Speaking of worthy things to donate to, Angel Batista, the young man who's going to MIT next year, and his debate team at Frederick Douglass Academy in Harlem need to raise $2,000 in the next three weeks so they can compete at a tournament at Harvard.  I already sent $100.  If you'd like to help, email him directly at angel.batista1992@gmail.com.  Here's the email he sent me:

 

My debate team has about three weeks to raise $2,000, which would cover things like registration fees, housing, travel costs and food.  Debate is one of those things in this country, like quality education, that is built in a way that excludes kids from low-income areas (or just poor schools in general), so we're on a massive effort to raise money.

Firstly, you have already made a huge contribution to the team and I don't want to ask you for more financial contributions! However, I was wondering if you possibly knew of anyone who would be interested in helping a debate team from Harlem compete at Harvard. Any kind of contribution, even if just a dollar, would help tremendously. I understand that due to economic situations, it would be hard for people to easily donate, but again, if anyone could help with the slightest amount, it would be a great help.

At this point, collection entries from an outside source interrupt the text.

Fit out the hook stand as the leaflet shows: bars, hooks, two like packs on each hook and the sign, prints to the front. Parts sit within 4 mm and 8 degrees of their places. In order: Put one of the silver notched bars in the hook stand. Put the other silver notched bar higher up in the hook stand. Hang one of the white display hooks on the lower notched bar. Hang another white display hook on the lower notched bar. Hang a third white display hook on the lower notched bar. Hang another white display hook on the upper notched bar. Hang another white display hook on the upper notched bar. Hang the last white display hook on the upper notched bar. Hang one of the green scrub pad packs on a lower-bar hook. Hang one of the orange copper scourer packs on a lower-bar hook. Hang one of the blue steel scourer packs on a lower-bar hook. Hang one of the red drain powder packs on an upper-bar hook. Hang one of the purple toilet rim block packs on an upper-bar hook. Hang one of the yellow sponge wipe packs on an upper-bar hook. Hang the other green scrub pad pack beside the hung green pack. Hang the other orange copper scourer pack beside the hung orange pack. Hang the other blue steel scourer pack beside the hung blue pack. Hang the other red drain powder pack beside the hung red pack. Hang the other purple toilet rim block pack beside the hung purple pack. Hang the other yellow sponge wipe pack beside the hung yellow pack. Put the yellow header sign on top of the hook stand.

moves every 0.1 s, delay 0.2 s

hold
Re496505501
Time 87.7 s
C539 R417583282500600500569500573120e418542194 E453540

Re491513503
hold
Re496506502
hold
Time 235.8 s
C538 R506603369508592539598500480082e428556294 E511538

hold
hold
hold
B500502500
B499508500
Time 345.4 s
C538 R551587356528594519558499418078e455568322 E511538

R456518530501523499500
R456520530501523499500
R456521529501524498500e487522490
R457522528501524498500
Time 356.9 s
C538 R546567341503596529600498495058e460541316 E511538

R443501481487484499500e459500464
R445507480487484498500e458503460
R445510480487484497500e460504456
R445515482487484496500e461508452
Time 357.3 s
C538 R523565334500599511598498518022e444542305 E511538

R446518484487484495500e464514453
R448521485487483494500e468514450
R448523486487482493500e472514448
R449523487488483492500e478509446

Anything that you could do, even if it's just to spread the word, we appreciate it greatly!

Thanks,
Angel

PS--There's actually a film that portrays the whole idea of debate being an "elitist activity," which gave me my passion for debate, named Resolved (if you ever find the time to watch it, I recommend it).


PPS--If you're wondering what we would be debating at Harvard, the resolution is: "In the United States, organized political lobbying does more harm than good."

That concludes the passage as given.